ORLANDO, Fla. - FOX 35 News is investigating and learning more information about a missing 15-year-old girl with autism from Apopka that was found at the Orlando International Airport on Friday.
Police said that 15-year-old Sade Subbs was reported missing on Friday. After hours of searching, she was located at the Orlando International Airport. According to an Orlando Police Department report obtained by FOX 35 News on Monday, she was found by an airline employee wandering around Southwest Airlines Gate 128.
When asked if she needed help finding her gate, the report said that Subbs handed the airline employee a Southwest Airlines drink coupon. However, when the employee ran the coupon, she discovered that the passenger it belonged to had boarded an earlier flight.

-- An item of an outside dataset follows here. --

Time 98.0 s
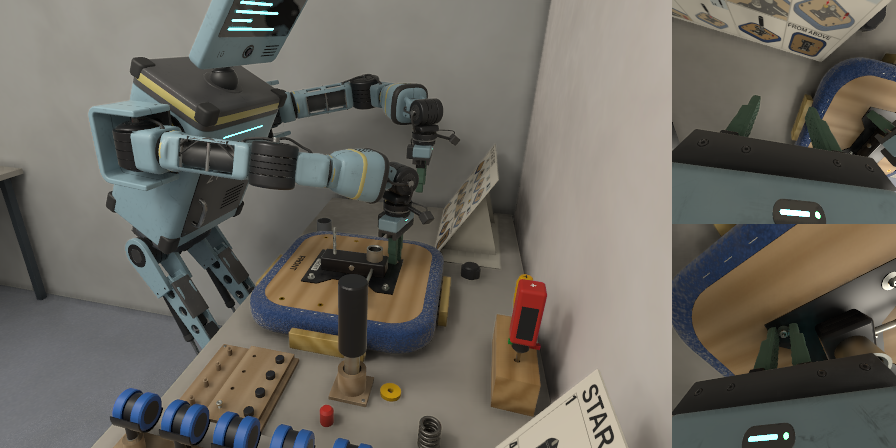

Orlando Police were called in at that point. The responding officer noted in his report that when he saw Subbs, he immediately recognized her as the missing teenager from Apopka. When asked how she got through Transportation Security Administration security, “Subbs stated she found the drink coupon on the floor, utilizing it, as she passed through TSA PreCheck."
Two police agencies and Sade’s father said the teen got through security with nothing more than the drink coupon with another passenger’s information on it. One report also stated that Subbs was observed on camera passing through TSA PreCheck, getting screened at 1:32 p.m. on Friday.

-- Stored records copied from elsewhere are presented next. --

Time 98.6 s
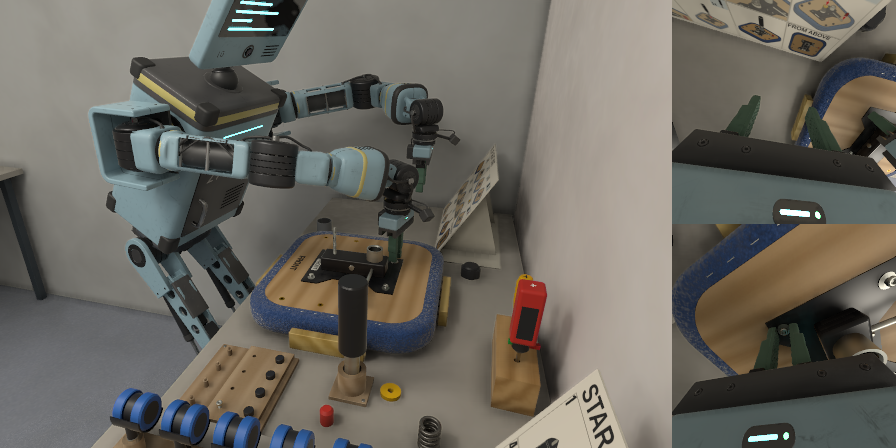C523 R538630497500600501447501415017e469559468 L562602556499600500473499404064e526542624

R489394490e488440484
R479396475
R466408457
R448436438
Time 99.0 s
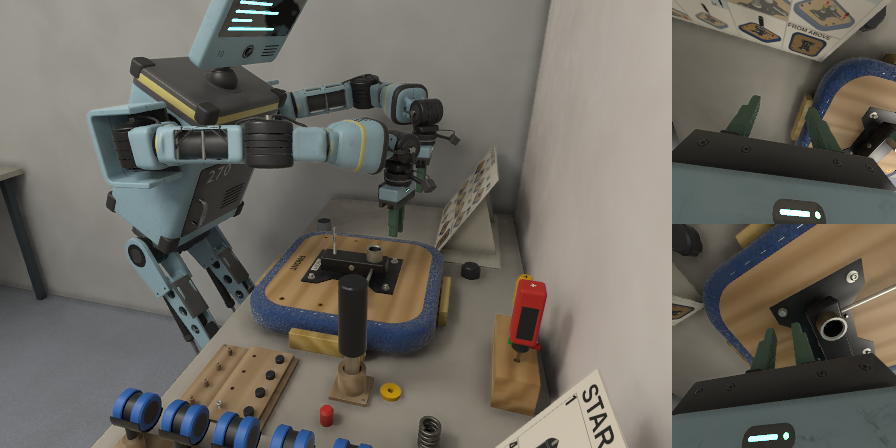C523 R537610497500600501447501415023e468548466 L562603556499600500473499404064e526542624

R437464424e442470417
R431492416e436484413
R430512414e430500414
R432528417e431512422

“No boarding pass at all,” said Gerald Subbs.
His daughter told investigators that she took several buses to get to the airport from Apopka and said that she just wanted to go on an airplane.
“She said she wanted to go to Asia to see the Chinese blossoms or something,” Subbs said.
FOX 35 News has reached out to TSA to see how the teen got through their security checkpoint without a government-issued ID and an airline drink coupon.
"The individual presented a valid and current boarding pass. Under the age of 18, passengers are not required to present an ID. She was screened and therefore presented no threat to the aviation system," the TSA responded. "This is an example of where many layers of security worked. Although she presented someone else's boarding pass, she was screened and the TSA screening procedures did assure that she posed no threat to aviation."
TSA at the Orlando International Airport (FOX 35 Orlando)
Subbs said he had a long talk with his daughter and explained that what she did was wrong. While he still has lots of questions, he is thankful that he got his daughter back safe.
"She could have gotten on an airplane. It could have been a lot worse,” Subbs said.
In October 2019, a similar incident happened at the Orlando International Airport when a woman was able to board a flight with no identification or boarding pass.